On Wed, 2013-09-18 at 13:00 +0400, Igor Gnatenko wrote:
> Since 136d8f377e1575463b47840bc5f1b22d94bf8f63 commit we have kernel
> panic on:
[...]

At a first glance, it looks like this bit is wrong:

> @@ -3058,13 +3090,17 @@ static struct sk_buff *skge_rx_get(struct net_device *dev,
> if (!nskb)
> goto resubmit;
>
> + if (skge_rx_setup(skge, e, nskb, skge->rx_buf_size) < 0) {
> + dev_kfree_skb(nskb);
> + goto resubmit;
> + }
> +
> pci_unmap_single(skge->hw->pdev,
> dma_unmap_addr(e, mapaddr),
> dma_unmap_len(e, maplen),
> PCI_DMA_FROMDEVICE);
> skb = e->skb;
> prefetch(skb->data);
> - skge_rx_setup(skge, e, nskb, skge->rx_buf_size);
> }
>
> skb_put(skb, len);

That pci_unmap_single() appears to unmap the *new*, rather than old, DMA
mapping. I think you need to copy out the old DMA address and length
before doing skge_rx_setup().

Try it with an IOMMU in strict mode (intel_iommu=on,strict or
amd_iommu=fullflush).

Ben.

--
Ben Hutchings, Staff Engineer, Solarflare
Not speaking for my employer; that's the marketing department's job.
They asked us to note that Solarflare product names are trademarked.

2013-09-18 22:08:30

by Francois Romieu

[permalink] [raw]
Subject: Re: [REGRESSION][BISECTED] skge: add dma_mapping check

Igor Gnatenko <[email protected]> :
> Since 136d8f377e1575463b47840bc5f1b22d94bf8f63 commit we have kernel
> panic on:
> 01:05.0 Ethernet controller [0200]: Marvell Technology Group Ltd.
>
> Screen: https://www.dropbox.com/s/mu3t3wxpxbn4ou5/IMAG0507.jpg
>
> RHBZ: https://bugzilla.redhat.com/show_bug.cgi?id=1008323

Does the ugly stuff below against mainline make a difference ?

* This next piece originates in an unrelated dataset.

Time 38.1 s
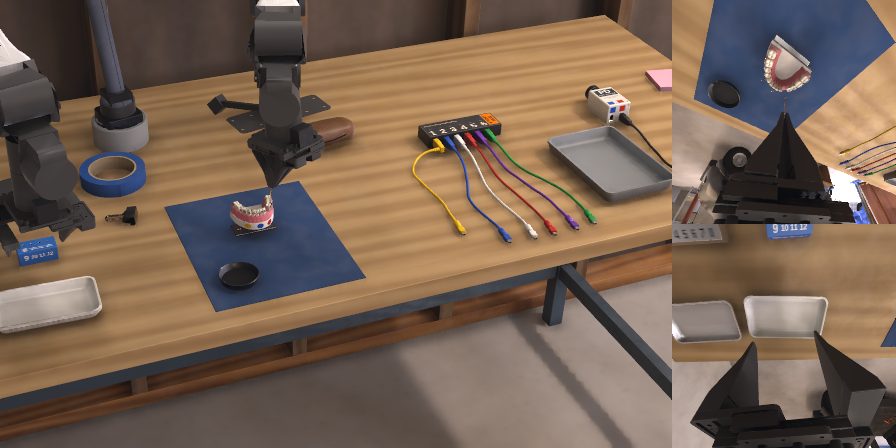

Note to testers: use a size argument above 500 for 'ping' to
exercize the relevant code path.

diff --git a/drivers/net/ethernet/marvell/skge.c b/drivers/net/ethernet/marvell/skge.c
index ef94a59..aa85a3f 100644
--- a/drivers/net/ethernet/marvell/skge.c
+++ b/drivers/net/ethernet/marvell/skge.c
@@ -3086,6 +3086,7 @@ static struct sk_buff *skge_rx_get(struct net_device *dev,
PCI_DMA_FROMDEVICE);
skge_rx_reuse(e, skge->rx_buf_size);
} else {
+ struct skge_element ee = *e;
struct sk_buff *nskb;

nskb = netdev_alloc_skb_ip_align(dev, skge->rx_buf_size);
@@ -3098,10 +3099,10 @@ static struct sk_buff *skge_rx_get(struct net_device *dev,
}

pci_unmap_single(skge->hw->pdev,
- dma_unmap_addr(e, mapaddr),
- dma_unmap_len(e, maplen),
+ dma_unmap_addr(&ee, mapaddr),
+ dma_unmap_len(&ee, maplen),
PCI_DMA_FROMDEVICE);
- skb = e->skb;
+ skb = ee.skb;
prefetch(skb->data);
}

2013-09-19 08:18:59

by Igor Gnatenko

[permalink] [raw]
Subject: Re: [REGRESSION][BISECTED] skge: add dma_mapping check

On Thu, 2013-09-19 at 00:08 +0200, Francois Romieu wrote:
> Igor Gnatenko <[email protected]> :
> > Since 136d8f377e1575463b47840bc5f1b22d94bf8f63 commit we have kernel
> > panic on:
> > 01:05.0 Ethernet controller [0200]: Marvell Technology Group Ltd.
> >
> > Screen: https://www.dropbox.com/s/mu3t3wxpxbn4ou5/IMAG0507.jpg
> >
> > RHBZ: https://bugzilla.redhat.com/show_bug.cgi?id=1008323
>
> Does the ugly stuff below against mainline make a difference ?
>
> Note to testers: use a size argument above 500 for 'ping' to
> exercize the relevant code path.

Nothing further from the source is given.